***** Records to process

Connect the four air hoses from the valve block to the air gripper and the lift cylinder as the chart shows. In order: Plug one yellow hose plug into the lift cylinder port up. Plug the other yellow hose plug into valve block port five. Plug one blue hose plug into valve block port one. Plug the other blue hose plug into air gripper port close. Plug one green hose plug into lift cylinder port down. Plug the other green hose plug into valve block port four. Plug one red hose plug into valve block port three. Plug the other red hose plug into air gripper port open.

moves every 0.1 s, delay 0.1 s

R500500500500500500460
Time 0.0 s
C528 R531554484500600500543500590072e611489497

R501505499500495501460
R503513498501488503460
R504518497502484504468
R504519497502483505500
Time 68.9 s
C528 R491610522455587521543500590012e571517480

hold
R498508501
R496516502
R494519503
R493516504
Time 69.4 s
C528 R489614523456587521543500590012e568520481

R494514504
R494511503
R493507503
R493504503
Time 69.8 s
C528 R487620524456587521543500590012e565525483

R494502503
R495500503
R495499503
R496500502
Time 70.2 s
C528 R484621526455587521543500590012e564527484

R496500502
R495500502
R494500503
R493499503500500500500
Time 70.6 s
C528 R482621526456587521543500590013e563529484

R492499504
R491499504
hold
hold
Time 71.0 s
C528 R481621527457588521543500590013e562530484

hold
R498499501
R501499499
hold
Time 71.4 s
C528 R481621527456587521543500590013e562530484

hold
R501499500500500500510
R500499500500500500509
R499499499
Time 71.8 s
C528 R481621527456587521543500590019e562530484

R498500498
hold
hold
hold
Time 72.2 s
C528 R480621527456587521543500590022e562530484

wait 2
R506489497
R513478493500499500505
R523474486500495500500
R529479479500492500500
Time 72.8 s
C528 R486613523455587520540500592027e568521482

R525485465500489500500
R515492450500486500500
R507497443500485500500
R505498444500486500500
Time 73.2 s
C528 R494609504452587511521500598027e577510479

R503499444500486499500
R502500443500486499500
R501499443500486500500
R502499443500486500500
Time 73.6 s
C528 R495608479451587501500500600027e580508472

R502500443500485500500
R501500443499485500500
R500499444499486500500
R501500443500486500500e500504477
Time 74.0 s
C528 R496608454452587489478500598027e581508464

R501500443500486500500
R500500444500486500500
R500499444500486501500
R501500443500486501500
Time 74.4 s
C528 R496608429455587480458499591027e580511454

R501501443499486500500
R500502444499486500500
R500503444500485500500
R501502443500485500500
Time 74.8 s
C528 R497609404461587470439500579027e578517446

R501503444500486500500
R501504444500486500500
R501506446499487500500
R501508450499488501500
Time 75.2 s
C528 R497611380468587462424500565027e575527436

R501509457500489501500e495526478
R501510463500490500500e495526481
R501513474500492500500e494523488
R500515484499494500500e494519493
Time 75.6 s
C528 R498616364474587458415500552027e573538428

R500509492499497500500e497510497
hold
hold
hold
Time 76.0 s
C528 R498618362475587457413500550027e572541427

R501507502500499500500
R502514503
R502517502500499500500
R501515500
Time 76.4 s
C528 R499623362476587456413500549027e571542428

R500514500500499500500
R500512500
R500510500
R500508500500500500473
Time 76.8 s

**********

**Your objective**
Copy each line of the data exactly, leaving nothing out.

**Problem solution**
Connect the four air hoses from the valve block to the air gripper and the lift cylinder as the chart shows. In order: Plug one yellow hose plug into the lift cylinder port up. Plug the other yellow hose plug into valve block port five. Plug one blue hose plug into valve block port one. Plug the other blue hose plug into air gripper port close. Plug one green hose plug into lift cylinder port down. Plug the other green hose plug into valve block port four. Plug one red hose plug into valve block port three. Plug the other red hose plug into air gripper port open.

moves every 0.1 s, delay 0.1 s

R500500500500500500460
Time 0.0 s
C528 R531554484500600500543500590072e611489497

R501505499500495501460
R503513498501488503460
R504518497502484504468
R504519497502483505500
Time 68.9 s
C528 R491610522455587521543500590012e571517480

hold
R498508501
R496516502
R494519503
R493516504
Time 69.4 s
C528 R489614523456587521543500590012e568520481

R494514504
R494511503
R493507503
R493504503
Time 69.8 s
C528 R487620524456587521543500590012e565525483

R494502503
R495500503
R495499503
R496500502
Time 70.2 s
C528 R484621526455587521543500590012e564527484

R496500502
R495500502
R494500503
R493499503500500500500
Time 70.6 s
C528 R482621526456587521543500590013e563529484

R492499504
R491499504
hold
hold
Time 71.0 s
C528 R481621527457588521543500590013e562530484

hold
R498499501
R501499499
hold
Time 71.4 s
C528 R481621527456587521543500590013e562530484

hold
R501499500500500500510
R500499500500500500509
R499499499
Time 71.8 s
C528 R481621527456587521543500590019e562530484

R498500498
hold
hold
hold
Time 72.2 s
C528 R480621527456587521543500590022e562530484

wait 2
R506489497
R513478493500499500505
R523474486500495500500
R529479479500492500500
Time 72.8 s
C528 R486613523455587520540500592027e568521482

R525485465500489500500
R515492450500486500500
R507497443500485500500
R505498444500486500500
Time 73.2 s
C528 R494609504452587511521500598027e577510479

R503499444500486499500
R502500443500486499500
R501499443500486500500
R502499443500486500500
Time 73.6 s
C528 R495608479451587501500500600027e580508472

R502500443500485500500
R501500443499485500500
R500499444499486500500
R501500443500486500500e500504477
Time 74.0 s
C528 R496608454452587489478500598027e581508464

R501500443500486500500
R500500444500486500500
R500499444500486501500
R501500443500486501500
Time 74.4 s
C528 R496608429455587480458499591027e580511454

R501501443499486500500
R500502444499486500500
R500503444500485500500
R501502443500485500500
Time 74.8 s
C528 R497609404461587470439500579027e578517446

R501503444500486500500
R501504444500486500500
R501506446499487500500
R501508450499488501500
Time 75.2 s
C528 R497611380468587462424500565027e575527436

R501509457500489501500e495526478
R501510463500490500500e495526481
R501513474500492500500e494523488
R500515484499494500500e494519493
Time 75.6 s
C528 R498616364474587458415500552027e573538428

R500509492499497500500e497510497
hold
hold
hold
Time 76.0 s
C528 R498618362475587457413500550027e572541427

R501507502500499500500
R502514503
R502517502500499500500
R501515500
Time 76.4 s
C528 R499623362476587456413500549027e571542428

R500514500500499500500
R500512500
R500510500
R500508500500500500473
Time 76.8 s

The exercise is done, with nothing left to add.